An example of this is the grain stocks the central government needs to feed its officials, army and also for use in areas that have been affected by natural disasters. People often used to say, without much exaggeration, that once Hunan and Hubei (two rice producing provinces on the middle reaches of the Yangtze River) had reported a good harvest, the supply would be guaranteed to all under heaven.
Such fragile economic dependency lasted through the Mao era, when Shanghai contributed a huge portion of the country's government revenue and foreign exchange earnings. In private, officials called the city China's East Germany, which used to be the most productive part of the Eastern bloc.
China's economy has changed dramatically since the reform and opening up process started about 30 years ago. Shanghai's GDP during the first quarter of this year was 530 billion yuan, 7 percent higher than in the corresponding period last year. In contrast, the entire Chinese mainland's GDP was around 12,800 billion yuan, a year-on-year increase of 7.4 percent. However, Shanghai accounted for less than 5 percent of national GDP.
Of the 30 provincial-level entities in the mainland, Shanghai's ranking has slipped to eighth, while three coastal provinces, Guangdong, Jiangsu and Shandong, reported GDP in excess of 1,000 billion yuan during the first quarter, at higher growth rates than Shanghai.
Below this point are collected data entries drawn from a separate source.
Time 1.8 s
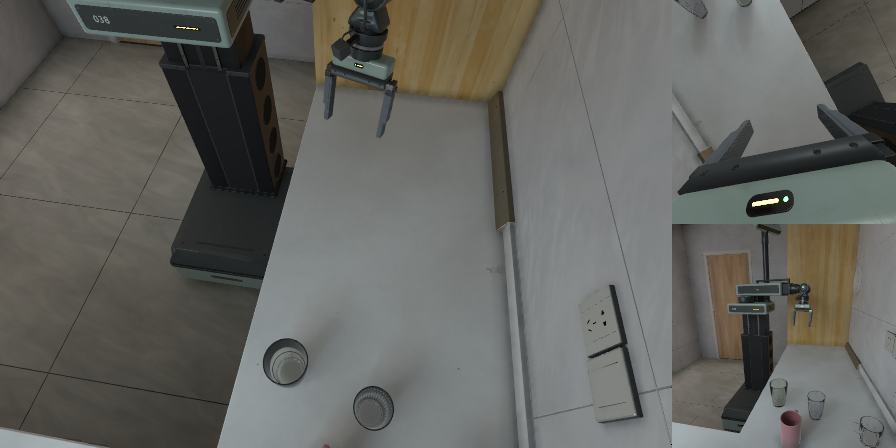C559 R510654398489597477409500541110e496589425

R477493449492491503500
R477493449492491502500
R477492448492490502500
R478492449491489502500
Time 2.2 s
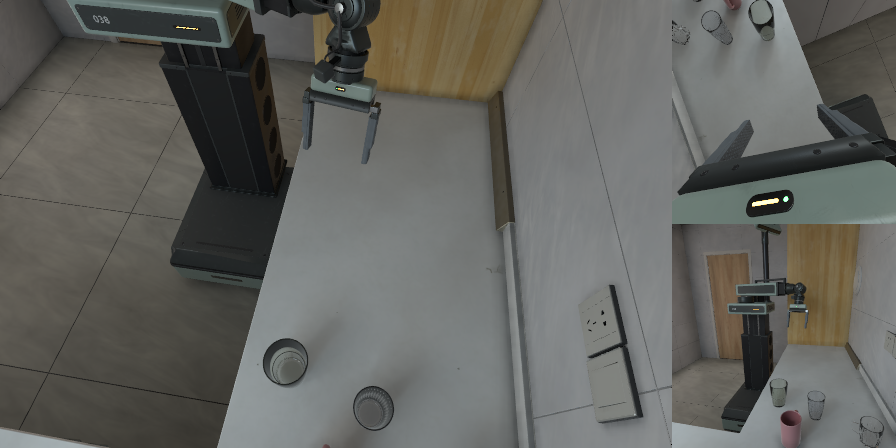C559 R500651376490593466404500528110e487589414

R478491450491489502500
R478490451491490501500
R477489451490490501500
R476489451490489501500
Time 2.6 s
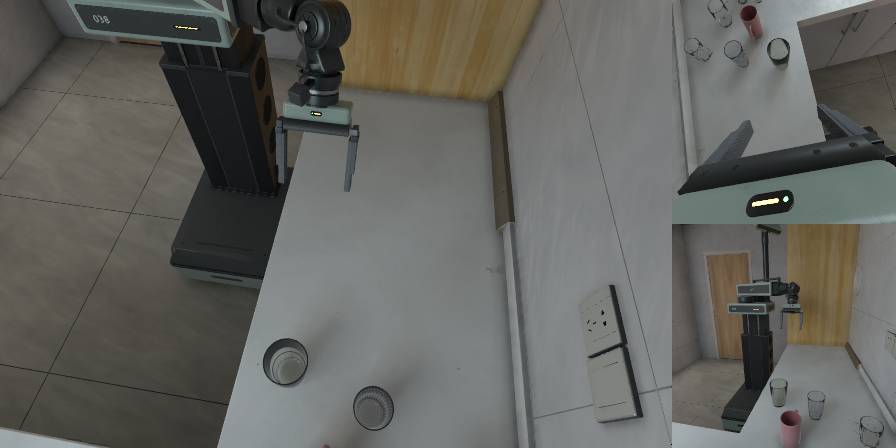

There is little doubt that modern China can draw financial resources from a much larger area than its predecessors. But it is the entire east coast of the country that is generating most of the wealth. This change is good as it adds more diversity to the economy than one or two cities or provinces can. Here diversity also means a regional economy's ability to connect with diverse resources - within and without its geographic boundary.
Nonetheless, officials don't often realize the importance of business diversity and integration. There are a few provinces that remain dependent on just one or two industries. They have failed to develop their local business diversity as well as that of other provinces.
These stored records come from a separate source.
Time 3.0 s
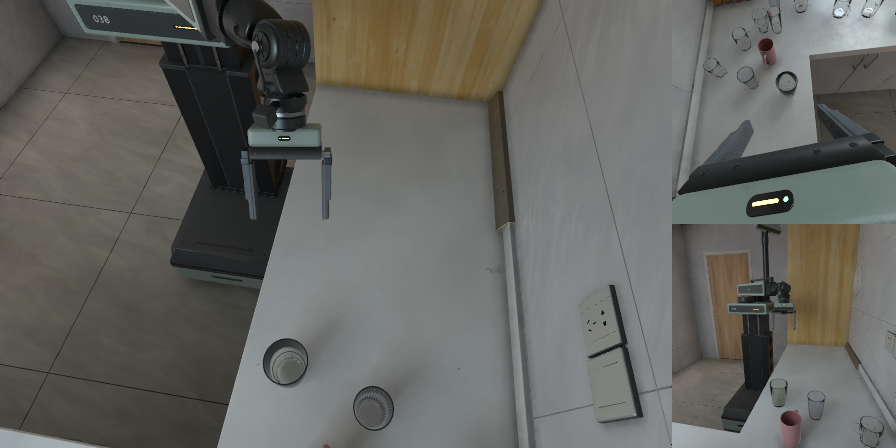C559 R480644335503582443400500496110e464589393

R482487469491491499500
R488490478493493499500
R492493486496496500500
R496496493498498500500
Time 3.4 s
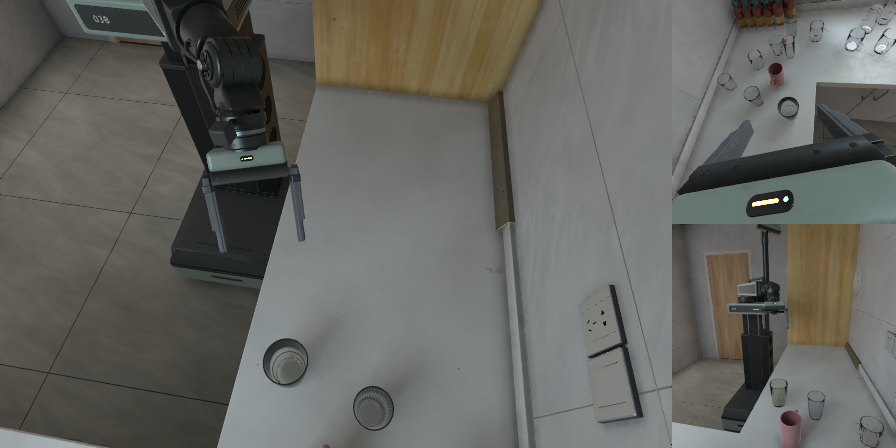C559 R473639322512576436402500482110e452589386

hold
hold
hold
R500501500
In China's regional GDP list for the first quarter, the three provinces at the bottom, namely Heilongjiang, Shanxi and Hebei, are essentially single-industry provinces. Much of Heilongjiang's economy is based on its old oilfields, Shanxi on its coalmines, and Hebei on its excessively built and pollutant steel industry.
The prices of their local products all skyrocketed in the past boom cycle, when there was seemingly unending demand for energy and raw materials. But once the cycle passed, and less energy and raw materials became the norm, as it is today, these provinces watched helplessly as they lost their competitive edge.
If a province is led by one or two cities with diverse business dynamics, it can usually do much better to resist the impact of market cycles. Unlike the so-called energy provinces, all coastal provinces, each with a mixture of manufacturing operations and service industries, could grow at 7-8 percent despite the general slowdown.
The growth of provinces in central and western China, or of any region that can still grow at about 10 percent, is a different story. Their high growth is in part attributable to the central government's provision of investment projects and finances.
The central government is no longer sponsoring many large projects in coastal regions. But if the local governments are smart enough to leverage the financial market - using new financial tools and tapping private financial resources - they can still build more public facilities to help their economies grow more diverse and more resilient.